Frédéric végétait tristement dans son cachot. Ses camarades profitaient pourtant de l’amitié que lui témoignaient les officiers et le maréchal des logis pour lui envoyer toutes les douceurs que peuvent se procurer de pauvres soldats en garnison en Algérie ; son morceau de viande était plus gros que le leur ; sa gamelle de soupe était plus pleine, sa ration de café un peu plus sucrée. On lui envoyait quelques livres ; la cantinière soignait davantage son linge ; sa paillasse était plus épaisse ; tout ce qu’on pouvait imaginer pour adoucir sa position était fait. Frédéric le voyait avec reconnaissance et plaisir ; il en remerciait ses camarades et ses chefs. L’aumônier venait le voir aussi souvent que le lui permettaient ses nombreuses occupations ; chacune de ses visites calmait l’agitation du malheureux prisonnier.

Un matin, lendemain de l’arrivée de M. Georgey, la porte du cachot s’ouvrit, et Frédéric vit entrer l’excellent Anglais suivi d’un soldat qui apportait un panier rempli de provisions. Frédéric ne put retenir un cri de joie ; il s’élança vers M. Georgey, et, par un mouvement machinal, irréfléchi, il se jeta dans ses bras et le serra contre son cœur.

m. georgey.

Povre Fridric ! J’étais si chagrine, si fâché ! Jé savais rien hier. Jé savais tout lé soir ; lé colonel avait tout raconté à moi. Jé avais apporté un consolation pour l’estomac et lé scélérate Alcide avoir rien du tout, pas une pièce. »

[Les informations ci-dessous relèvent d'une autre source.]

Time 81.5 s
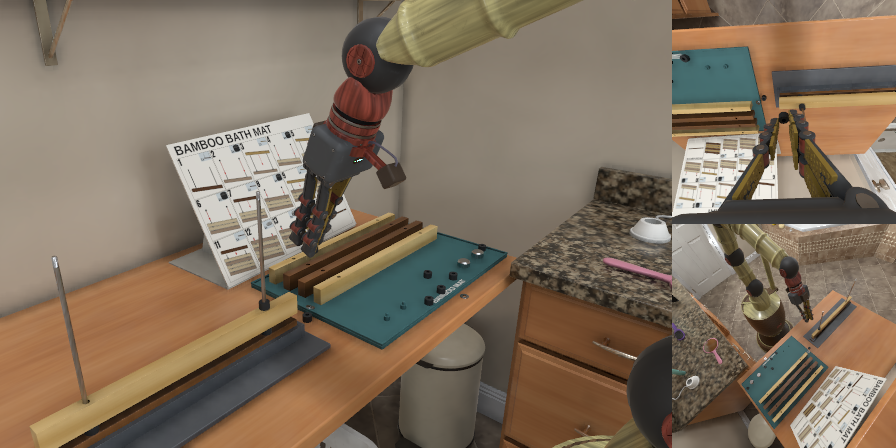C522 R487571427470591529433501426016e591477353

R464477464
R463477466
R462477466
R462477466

Frédéric, trop ému pour parler, lui serrait les mains, le regardait avec des yeux humides et reconnaissants.

M. Georgey profita du silence de Frédéric pour exhaler son indignation contre Alcide, son espoir de le voir fusillé en pièces.

« Jé apportais à vous des nouvelles excellentes de Mme Bonarde, de M. Bonarde, dé pétite Juliène. »

Frédéric tressaillit et pâlit visiblement. M. Georgey, qui l’observait, rentra sa main dans sa poche ; il avait apporté des lettres du père et de la mère. M. Georgey savait ce qu’elles contenaient ; Bonard remerciait son fils d’avoir honoré son nom ; il racontait les propos des gens du pays, les compliments qu’on lui adressait, son bonheur en apprenant que son fils avait été mis deux fois à l’ordre du jour ; et d’autres choses de ce genre qui eussent été autant de coups de poignard pour le malheureux Frédéric. La lettre de Mme Bonard, beaucoup plus tendre, était pourtant dans les mêmes sentiments d’orgueil maternel.

« Si lé povre infortuné était justifié, se dit M. Georgey, jé remettrai après. Si la condamnation se faisait, jé brûlerai. »

Ils restèrent quelques instants sans parler. Frédéric cherchait à contenir son émotion et à dissimuler sa honte ; M. Georgey cherchait les moyens de le faire penser à autre chose. Enfin, il trouva.

« J’avais vu lé colonel ; Il m’avait dit c’était pas grand’chose pour toi. Lé maréchal des logis dira c’était rien, c’était lui qui avait poussé ; toi avais poussé Alcide seulement ; toi étais excellente créature et lé autres t’aiment tous. Et lé jugement être excellent. »

Frédéric le regarda avec surprise.

frédéric.

J’ai pourtant entendu la lecture de l’acte d’accusation qui dit que j’ai lutté contre le maréchal des logis.

m. georgey.

Quoi c’est lutter ? Ce n’était rien du tout. Ce n’était pas taper.

frédéric.

Que Dieu vous entende, Monsieur ! Je vous remercie de votre bonne intention.

m. georgey.

Tiens, Fridric, voilà une grosse panier ; il y



Frédéric serra M. Georgey contre son cœur.

avait bonnes choses pour manger. Tu avais curiosité ?

Tu volais voir ? jé savais. Voilà. »

M. Georgey retira trois langues fourrées et fumées.

« Une, ail, Une, truffes. Une, pistaches ; tout trois admirables. Une pâté, une jambon. »

Il posa le tout sur la paillasse. Frédéric sourit ; il était touché de la bonté avec laquelle cet excellent homme cherchait à le consoler. Il prit un air satisfait et le remercia vivement d’avoir si bien trouvé des distractions à son chagrin. M. Georgey fut enchanté, lui raconta beaucoup d’histoires du pays, de la ferme, de Julien, et il laissa Frédéric réellement remonté et content de toutes ces nouvelles du pays.